Formalin-fixed tissue specimens were trimmed and embedded in paraffin wax using routine methods. Sections (3 to 5 μm) were prepared at the time of diagnosis and stained with hematoxylin-eosin (HE). At a later stage, in 2021, consecutive sections were subjected to immunohistological staining for reptarenavirus NP as described (4, 10). For cytological examination of blood cells for the presence of inclusion bodies, the current standard antemortem diagnostic approach (1, 15), blood smears taken from animals C1, C5, and C7 were stained with May-Grünwald-Giemsa and examined by light microscopy as described (16, 30).
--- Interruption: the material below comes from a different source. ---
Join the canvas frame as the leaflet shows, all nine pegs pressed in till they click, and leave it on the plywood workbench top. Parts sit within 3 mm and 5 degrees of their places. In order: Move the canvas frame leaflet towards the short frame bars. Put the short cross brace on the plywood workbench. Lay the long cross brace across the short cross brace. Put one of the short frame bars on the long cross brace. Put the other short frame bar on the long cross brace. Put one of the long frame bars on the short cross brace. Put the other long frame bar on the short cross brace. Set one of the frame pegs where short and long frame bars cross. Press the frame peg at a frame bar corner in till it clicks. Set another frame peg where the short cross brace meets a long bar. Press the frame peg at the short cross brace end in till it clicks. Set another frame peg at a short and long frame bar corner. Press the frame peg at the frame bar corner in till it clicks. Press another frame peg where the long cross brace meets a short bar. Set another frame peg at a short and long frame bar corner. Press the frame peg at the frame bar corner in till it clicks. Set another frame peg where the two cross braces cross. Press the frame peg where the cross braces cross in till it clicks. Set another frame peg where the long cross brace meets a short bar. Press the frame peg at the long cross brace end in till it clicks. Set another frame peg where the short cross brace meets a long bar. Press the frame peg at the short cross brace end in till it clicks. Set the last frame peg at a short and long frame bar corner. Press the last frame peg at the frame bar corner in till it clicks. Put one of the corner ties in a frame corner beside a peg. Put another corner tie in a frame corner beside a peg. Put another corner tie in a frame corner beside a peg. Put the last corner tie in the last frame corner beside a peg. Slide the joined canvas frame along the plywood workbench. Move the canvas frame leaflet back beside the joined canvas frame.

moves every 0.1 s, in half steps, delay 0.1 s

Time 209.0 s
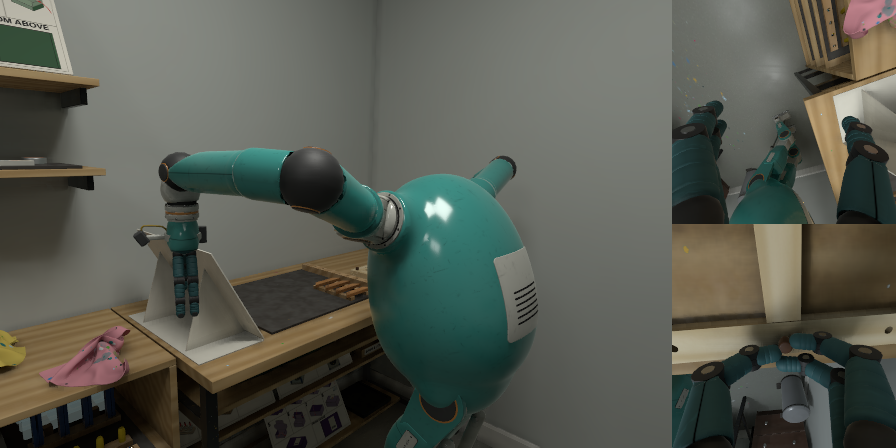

Cell culture and virus isolation.

The boa constrictor kidney-derived cell line I/1Ki, maintained at 30°C and 5% CO₂, was used for virus isolation attempts as described (4). Tissue cubicles of 1 to 2 mm³ of liver (animal W4) and brain (animals W5) were defrosted, mechanically homogenized using a razor blade and up-down pipetting in 6 to 8 mL of fully supplemented growth medium (minimal essential medium Eagle [Sigma], 10% of fetal bovine serum [Gibco], 10% of tryptose-phosphate broth [Sigma-Aldrich], 2 mM l-glutamine, 1.4 mM HEPES buffer, and 100 IU/mL gentamicin), clarified by centrifugation (5 min and 300 relative centrifugal force [RCF]) at 10°C, and filtered through a 0.45-μm syringe filter (Millipore). Confluent layers of I/1Ki cells in 75-cm² culture flasks were inoculated with 1 mL of filtered inoculum for 6 to 12 h, followed by a media exchange.

For virus isolation from the blood (animal C7), we inoculated a subconfluent culture of I/1Ki cells with 300 μL of blood diluted in 3 mL fully supplemented growth medium filtered through a 0.45-μm syringe filter. After 4 h adsorption at 30°C and 5% CO₂, 4 mL of fresh medium was added and the culture incubated overnight at 30°C and 5% CO₂. The following day, we washed the cells once with fresh medium and continued the incubation at 30°C and 5% CO₂.
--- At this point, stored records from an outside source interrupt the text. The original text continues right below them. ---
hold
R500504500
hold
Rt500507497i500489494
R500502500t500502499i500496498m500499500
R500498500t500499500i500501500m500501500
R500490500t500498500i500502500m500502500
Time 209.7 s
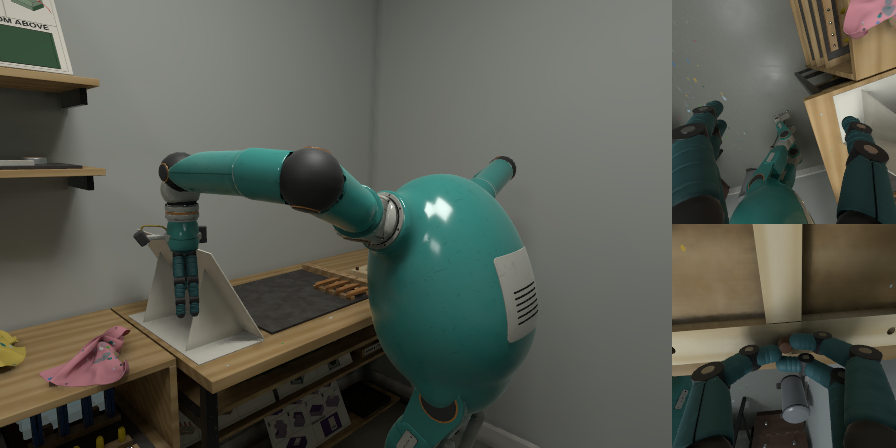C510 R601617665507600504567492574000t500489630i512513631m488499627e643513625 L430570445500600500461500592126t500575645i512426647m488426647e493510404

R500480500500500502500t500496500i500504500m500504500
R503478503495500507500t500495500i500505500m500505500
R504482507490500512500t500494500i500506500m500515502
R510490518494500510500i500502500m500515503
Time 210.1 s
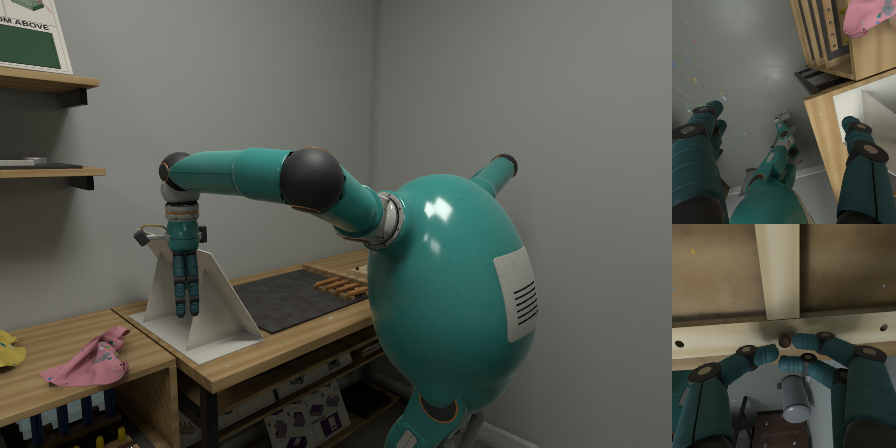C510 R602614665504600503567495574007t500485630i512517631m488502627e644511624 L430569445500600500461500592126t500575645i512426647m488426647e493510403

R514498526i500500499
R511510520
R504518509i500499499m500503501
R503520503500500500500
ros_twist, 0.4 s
For all cultures, the cells were kept for 6 days and the media exchanged after 3 days. Supernatants from both time points were collected, mixed, and frozen at −80°C. For the preparation of cell pellets from the inoculated cell cultures, cells were trypsinised (trypsin 10×; Merck Biochrome) for 5 min at room temperature and then spun at 1,000× RCF for 3 min. The resulting pellet was either fixed in 4% buffered paraformaldehyde overnight and routinely embedded in paraffin wax for histology and immunohistology or was fixed in 2.5% phosphate-buffered glutaraldehyde and embedded in epoxy resin for transmission electron microscopy using routine methods, as described previously (26, 40).

Next-generation sequencing (NGS) and genome assembly.
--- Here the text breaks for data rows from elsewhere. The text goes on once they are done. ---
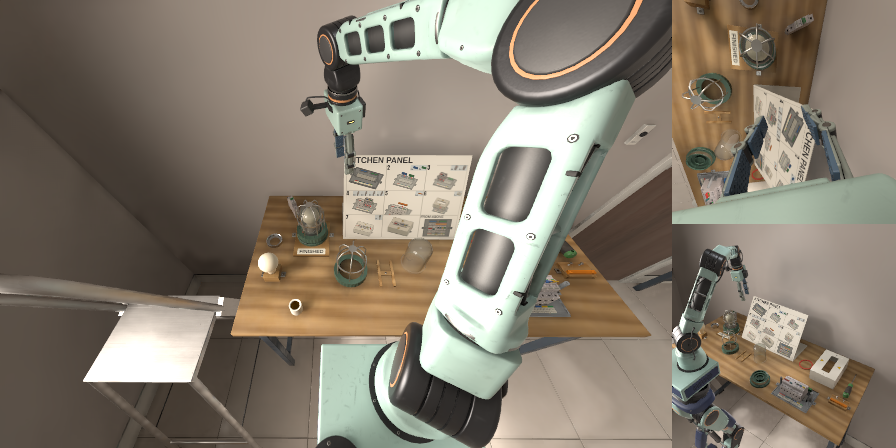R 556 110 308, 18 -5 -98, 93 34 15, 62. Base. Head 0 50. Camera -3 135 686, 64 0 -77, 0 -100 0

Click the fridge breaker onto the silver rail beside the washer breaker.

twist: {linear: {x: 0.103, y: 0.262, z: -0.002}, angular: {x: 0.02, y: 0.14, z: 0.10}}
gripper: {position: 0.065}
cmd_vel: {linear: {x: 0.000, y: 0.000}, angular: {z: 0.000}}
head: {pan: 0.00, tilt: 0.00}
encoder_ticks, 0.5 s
RNAs were extracted from paraffin-embedded tissue samples of animals C1 to C4 and W1 to W3 (Table 1) using the RNeasy FFPE kit (Qiagen) according to the manufacturer’s protocol. The RNA extraction from other sample materials, including the blood of animal C7 (direct from 300 μL blood frozen with an equal amount of RNAlater), followed the TRIzol reagent (Roche) protocol as described (10, 30). NGS library preparation from isolated RNAs, sequencing, and subsequent genome assembly were done as described (10, 30, 31).

Phylogenetic analyses.

The amino acid sequences of previously identified hartmaniviruses were retrieved from GenBank. The MAFFT E-INS-i algorithm (41) was used for aligning the sequences with those of the viruses identified in this study. The Bayesian Monte Carlo Markov chain (MCMC) method implemented in MrBayes v3.2.6. (42) served for inferring the best-fit amino acid substitution models and constructing phylogenetic trees. In total, 500,000 generations with sampling at every 5,000 steps were run in MrBayes. The final standard deviations between two runs were <0.02 for all analyses.